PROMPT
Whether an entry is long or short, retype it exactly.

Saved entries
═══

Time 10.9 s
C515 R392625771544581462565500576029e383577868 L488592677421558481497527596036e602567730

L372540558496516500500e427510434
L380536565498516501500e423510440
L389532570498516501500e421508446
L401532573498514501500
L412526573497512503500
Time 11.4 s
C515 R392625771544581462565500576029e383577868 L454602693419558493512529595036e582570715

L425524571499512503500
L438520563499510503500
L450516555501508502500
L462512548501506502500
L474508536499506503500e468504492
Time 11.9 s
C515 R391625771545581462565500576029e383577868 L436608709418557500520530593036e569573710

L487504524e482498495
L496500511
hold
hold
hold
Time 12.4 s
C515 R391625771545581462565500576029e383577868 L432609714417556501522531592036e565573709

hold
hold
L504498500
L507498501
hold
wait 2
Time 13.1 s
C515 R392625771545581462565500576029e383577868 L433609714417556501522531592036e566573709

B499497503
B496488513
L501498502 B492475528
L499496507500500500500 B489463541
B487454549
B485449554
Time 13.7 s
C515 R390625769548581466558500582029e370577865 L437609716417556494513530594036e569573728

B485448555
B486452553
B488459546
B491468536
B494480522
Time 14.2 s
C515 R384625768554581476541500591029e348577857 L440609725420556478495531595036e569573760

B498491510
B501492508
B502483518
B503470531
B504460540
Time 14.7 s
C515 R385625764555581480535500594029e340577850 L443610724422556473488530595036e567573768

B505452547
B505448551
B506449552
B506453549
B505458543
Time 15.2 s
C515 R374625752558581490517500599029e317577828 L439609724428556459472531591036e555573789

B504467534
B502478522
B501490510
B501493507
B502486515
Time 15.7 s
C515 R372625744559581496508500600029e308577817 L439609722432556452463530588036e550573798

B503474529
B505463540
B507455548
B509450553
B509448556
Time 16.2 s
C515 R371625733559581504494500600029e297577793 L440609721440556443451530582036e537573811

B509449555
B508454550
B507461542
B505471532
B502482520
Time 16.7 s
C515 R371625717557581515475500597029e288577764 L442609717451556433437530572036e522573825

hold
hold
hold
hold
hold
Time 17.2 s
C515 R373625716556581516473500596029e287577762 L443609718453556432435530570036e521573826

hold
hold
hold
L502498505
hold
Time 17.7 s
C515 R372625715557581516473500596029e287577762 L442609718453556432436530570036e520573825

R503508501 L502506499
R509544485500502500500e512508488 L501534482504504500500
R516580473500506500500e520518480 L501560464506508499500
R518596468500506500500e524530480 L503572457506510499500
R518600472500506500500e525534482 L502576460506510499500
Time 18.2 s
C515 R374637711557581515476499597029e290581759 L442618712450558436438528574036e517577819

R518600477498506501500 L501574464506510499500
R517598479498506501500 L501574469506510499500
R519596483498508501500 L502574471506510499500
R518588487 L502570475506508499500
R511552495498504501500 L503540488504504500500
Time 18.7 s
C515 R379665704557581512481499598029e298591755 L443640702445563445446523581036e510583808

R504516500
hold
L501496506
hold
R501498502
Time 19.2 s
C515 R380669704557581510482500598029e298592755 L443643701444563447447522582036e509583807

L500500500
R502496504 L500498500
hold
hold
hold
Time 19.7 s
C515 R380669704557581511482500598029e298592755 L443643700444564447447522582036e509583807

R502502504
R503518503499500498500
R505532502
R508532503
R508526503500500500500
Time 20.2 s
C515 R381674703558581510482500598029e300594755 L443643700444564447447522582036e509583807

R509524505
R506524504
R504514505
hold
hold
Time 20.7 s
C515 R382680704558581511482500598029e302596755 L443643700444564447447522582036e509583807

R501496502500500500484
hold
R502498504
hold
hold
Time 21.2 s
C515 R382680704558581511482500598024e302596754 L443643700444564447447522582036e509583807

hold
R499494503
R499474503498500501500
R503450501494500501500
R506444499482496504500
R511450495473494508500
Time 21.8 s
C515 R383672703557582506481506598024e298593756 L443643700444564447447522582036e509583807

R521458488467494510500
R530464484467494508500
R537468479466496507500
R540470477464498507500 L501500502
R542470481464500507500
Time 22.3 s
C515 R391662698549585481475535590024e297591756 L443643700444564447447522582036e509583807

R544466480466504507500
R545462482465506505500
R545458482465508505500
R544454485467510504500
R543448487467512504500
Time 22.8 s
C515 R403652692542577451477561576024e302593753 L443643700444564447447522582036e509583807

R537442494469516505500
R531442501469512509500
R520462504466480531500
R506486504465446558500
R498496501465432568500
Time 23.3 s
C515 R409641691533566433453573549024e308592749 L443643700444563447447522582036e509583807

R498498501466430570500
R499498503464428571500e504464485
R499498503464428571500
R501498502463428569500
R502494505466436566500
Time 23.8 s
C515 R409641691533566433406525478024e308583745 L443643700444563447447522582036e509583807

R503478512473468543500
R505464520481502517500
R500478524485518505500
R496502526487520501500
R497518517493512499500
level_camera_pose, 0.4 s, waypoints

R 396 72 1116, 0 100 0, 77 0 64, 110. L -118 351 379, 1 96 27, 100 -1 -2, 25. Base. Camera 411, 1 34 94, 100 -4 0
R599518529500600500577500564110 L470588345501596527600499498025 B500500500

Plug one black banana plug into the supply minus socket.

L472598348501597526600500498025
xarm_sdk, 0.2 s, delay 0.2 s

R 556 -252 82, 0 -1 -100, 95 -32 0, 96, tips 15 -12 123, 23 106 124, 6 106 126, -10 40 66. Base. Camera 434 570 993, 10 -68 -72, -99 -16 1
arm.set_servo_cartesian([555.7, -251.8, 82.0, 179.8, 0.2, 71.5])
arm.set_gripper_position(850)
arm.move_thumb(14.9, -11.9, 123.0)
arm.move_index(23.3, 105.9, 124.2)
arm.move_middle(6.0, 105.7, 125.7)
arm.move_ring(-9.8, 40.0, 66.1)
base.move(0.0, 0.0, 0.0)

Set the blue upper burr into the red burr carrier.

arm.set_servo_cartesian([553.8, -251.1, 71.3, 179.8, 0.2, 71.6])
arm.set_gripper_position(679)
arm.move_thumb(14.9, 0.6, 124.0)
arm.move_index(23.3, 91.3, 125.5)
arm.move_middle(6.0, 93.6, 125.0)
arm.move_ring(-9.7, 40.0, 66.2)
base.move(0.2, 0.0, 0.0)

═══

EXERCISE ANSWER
Time 10.9 s
C515 R392625771544581462565500576029e383577868 L488592677421558481497527596036e602567730

L372540558496516500500e427510434
L380536565498516501500e423510440
L389532570498516501500e421508446
L401532573498514501500
L412526573497512503500
Time 11.4 s
C515 R392625771544581462565500576029e383577868 L454602693419558493512529595036e582570715

L425524571499512503500
L438520563499510503500
L450516555501508502500
L462512548501506502500
L474508536499506503500e468504492
Time 11.9 s
C515 R391625771545581462565500576029e383577868 L436608709418557500520530593036e569573710

L487504524e482498495
L496500511
hold
hold
hold
Time 12.4 s
C515 R391625771545581462565500576029e383577868 L432609714417556501522531592036e565573709

hold
hold
L504498500
L507498501
hold
wait 2
Time 13.1 s
C515 R392625771545581462565500576029e383577868 L433609714417556501522531592036e566573709

B499497503
B496488513
L501498502 B492475528
L499496507500500500500 B489463541
B487454549
B485449554
Time 13.7 s
C515 R390625769548581466558500582029e370577865 L437609716417556494513530594036e569573728

B485448555
B486452553
B488459546
B491468536
B494480522
Time 14.2 s
C515 R384625768554581476541500591029e348577857 L440609725420556478495531595036e569573760

B498491510
B501492508
B502483518
B503470531
B504460540
Time 14.7 s
C515 R385625764555581480535500594029e340577850 L443610724422556473488530595036e567573768

B505452547
B505448551
B506449552
B506453549
B505458543
Time 15.2 s
C515 R374625752558581490517500599029e317577828 L439609724428556459472531591036e555573789

B504467534
B502478522
B501490510
B501493507
B502486515
Time 15.7 s
C515 R372625744559581496508500600029e308577817 L439609722432556452463530588036e550573798

B503474529
B505463540
B507455548
B509450553
B509448556
Time 16.2 s
C515 R371625733559581504494500600029e297577793 L440609721440556443451530582036e537573811

B509449555
B508454550
B507461542
B505471532
B502482520
Time 16.7 s
C515 R371625717557581515475500597029e288577764 L442609717451556433437530572036e522573825

hold
hold
hold
hold
hold
Time 17.2 s
C515 R373625716556581516473500596029e287577762 L443609718453556432435530570036e521573826

hold
hold
hold
L502498505
hold
Time 17.7 s
C515 R372625715557581516473500596029e287577762 L442609718453556432436530570036e520573825

R503508501 L502506499
R509544485500502500500e512508488 L501534482504504500500
R516580473500506500500e520518480 L501560464506508499500
R518596468500506500500e524530480 L503572457506510499500
R518600472500506500500e525534482 L502576460506510499500
Time 18.2 s
C515 R374637711557581515476499597029e290581759 L442618712450558436438528574036e517577819

R518600477498506501500 L501574464506510499500
R517598479498506501500 L501574469506510499500
R519596483498508501500 L502574471506510499500
R518588487 L502570475506508499500
R511552495498504501500 L503540488504504500500
Time 18.7 s
C515 R379665704557581512481499598029e298591755 L443640702445563445446523581036e510583808

R504516500
hold
L501496506
hold
R501498502
Time 19.2 s
C515 R380669704557581510482500598029e298592755 L443643701444563447447522582036e509583807

L500500500
R502496504 L500498500
hold
hold
hold
Time 19.7 s
C515 R380669704557581511482500598029e298592755 L443643700444564447447522582036e509583807

R502502504
R503518503499500498500
R505532502
R508532503
R508526503500500500500
Time 20.2 s
C515 R381674703558581510482500598029e300594755 L443643700444564447447522582036e509583807

R509524505
R506524504
R504514505
hold
hold
Time 20.7 s
C515 R382680704558581511482500598029e302596755 L443643700444564447447522582036e509583807

R501496502500500500484
hold
R502498504
hold
hold
Time 21.2 s
C515 R382680704558581511482500598024e302596754 L443643700444564447447522582036e509583807

hold
R499494503
R499474503498500501500
R503450501494500501500
R506444499482496504500
R511450495473494508500
Time 21.8 s
C515 R383672703557582506481506598024e298593756 L443643700444564447447522582036e509583807

R521458488467494510500
R530464484467494508500
R537468479466496507500
R540470477464498507500 L501500502
R542470481464500507500
Time 22.3 s
C515 R391662698549585481475535590024e297591756 L443643700444564447447522582036e509583807

R544466480466504507500
R545462482465506505500
R545458482465508505500
R544454485467510504500
R543448487467512504500
Time 22.8 s
C515 R403652692542577451477561576024e302593753 L443643700444564447447522582036e509583807

R537442494469516505500
R531442501469512509500
R520462504466480531500
R506486504465446558500
R498496501465432568500
Time 23.3 s
C515 R409641691533566433453573549024e308592749 L443643700444563447447522582036e509583807

R498498501466430570500
R499498503464428571500e504464485
R499498503464428571500
R501498502463428569500
R502494505466436566500
Time 23.8 s
C515 R409641691533566433406525478024e308583745 L443643700444563447447522582036e509583807

R503478512473468543500
R505464520481502517500
R500478524485518505500
R496502526487520501500
R497518517493512499500
level_camera_pose, 0.4 s, waypoints

R 396 72 1116, 0 100 0, 77 0 64, 110. L -118 351 379, 1 96 27, 100 -1 -2, 25. Base. Camera 411, 1 34 94, 100 -4 0
R599518529500600500577500564110 L470588345501596527600499498025 B500500500

Plug one black banana plug into the supply minus socket.

L472598348501597526600500498025
xarm_sdk, 0.2 s, delay 0.2 s

R 556 -252 82, 0 -1 -100, 95 -32 0, 96, tips 15 -12 123, 23 106 124, 6 106 126, -10 40 66. Base. Camera 434 570 993, 10 -68 -72, -99 -16 1
arm.set_servo_cartesian([555.7, -251.8, 82.0, 179.8, 0.2, 71.5])
arm.set_gripper_position(850)
arm.move_thumb(14.9, -11.9, 123.0)
arm.move_index(23.3, 105.9, 124.2)
arm.move_middle(6.0, 105.7, 125.7)
arm.move_ring(-9.8, 40.0, 66.1)
base.move(0.0, 0.0, 0.0)

Set the blue upper burr into the red burr carrier.

arm.set_servo_cartesian([553.8, -251.1, 71.3, 179.8, 0.2, 71.6])
arm.set_gripper_position(679)
arm.move_thumb(14.9, 0.6, 124.0)
arm.move_index(23.3, 91.3, 125.5)
arm.move_middle(6.0, 93.6, 125.0)
arm.move_ring(-9.7, 40.0, 66.2)
base.move(0.2, 0.0, 0.0)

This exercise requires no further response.